Last updated at Mon, 06 Nov 2017 21:02:37 GMT
The Logentries query language, also known as LEQL, offers a very expressive way to query log data. If you’re unfamiliar with LEQL you can get a nice overview from one of our previous blog posts here. Today we’re excited to announce the latest extension of LEQL’s capabilities – Limit.
If you want to skip reading about this and just go try it out for yourself then head over to the advanced view in LEQL Querybuilder and add the limit function to some of your existing queries and see what it’s like!
Limit works in conjunction with groupby and is always the last function in a query. It will accept a whole number between 1 and 1000. This number represents how many groups of results will be returned. Previously you wouldn’t have this control over what groups are returned from a query. In some cases such control isn’t always necessary as the data being queried will only ever be on a small number of groups but in other cases you could be working with IP addresses or usernames and this is where limit can be most useful. When querying large sets of data it’s important to use multiple different functions together in order to get the most value out of your data. The introduction of limit is an important feature in the LEQL tool chest to allow you to achieve this. Let’s take a look at a small example below.
First we can do a simple groupby query on some data we know has a large result set.
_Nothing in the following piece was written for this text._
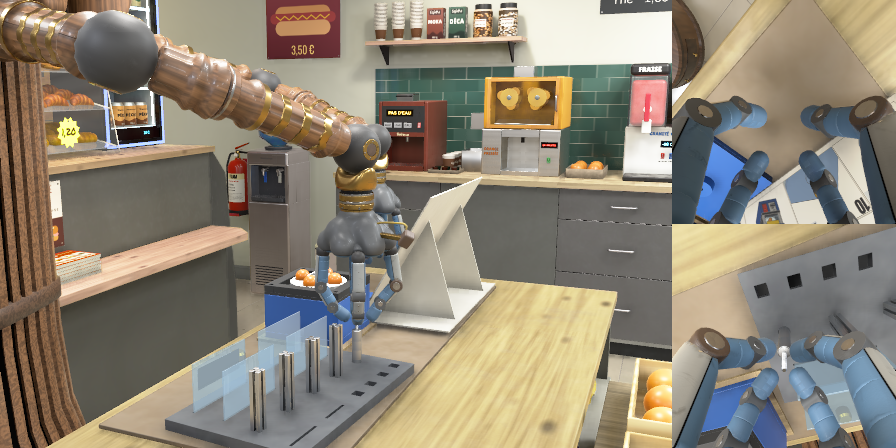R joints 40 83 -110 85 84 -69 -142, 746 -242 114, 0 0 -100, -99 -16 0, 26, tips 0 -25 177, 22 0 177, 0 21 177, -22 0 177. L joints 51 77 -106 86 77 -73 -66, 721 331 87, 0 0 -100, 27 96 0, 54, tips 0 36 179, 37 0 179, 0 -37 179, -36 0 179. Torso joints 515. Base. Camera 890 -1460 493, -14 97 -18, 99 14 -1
As mentioned above a common case would be IP Addresses.
Here we see a graph with varying results, and each bar in the chart representing one group – in this case the default number of 40.
Now we can introduce limit to our query, and extend the result set significantly. We will also chain a sort() function to the query to help identify the top/lowest groups.
Such a query would like this in advanced mode:
Groupby(ip_address) sort(desc) limit(1000)
With the addition of a couple functions we are now able to see our data in a completely different way. This is the value of using multiple functions in one query.
Another feature addition that arrives with Limit is the navigator you see in the graphs above. This will appear for any of your groupby queries and it further enhances the users ability to get the most from their data. For example the same result set from above can be reduced to view only the top groups in the result by decreasing the size of the navigator.
Likewise you could also resize the navigator in the opposite direction to only graph the lowest groups from the result set. The combination of specifying a larger result set and being able to quickly move between different sections of the result set without re-running a query and changing parameters will save you time and effort, and hopefully provide you with a better insight into the data.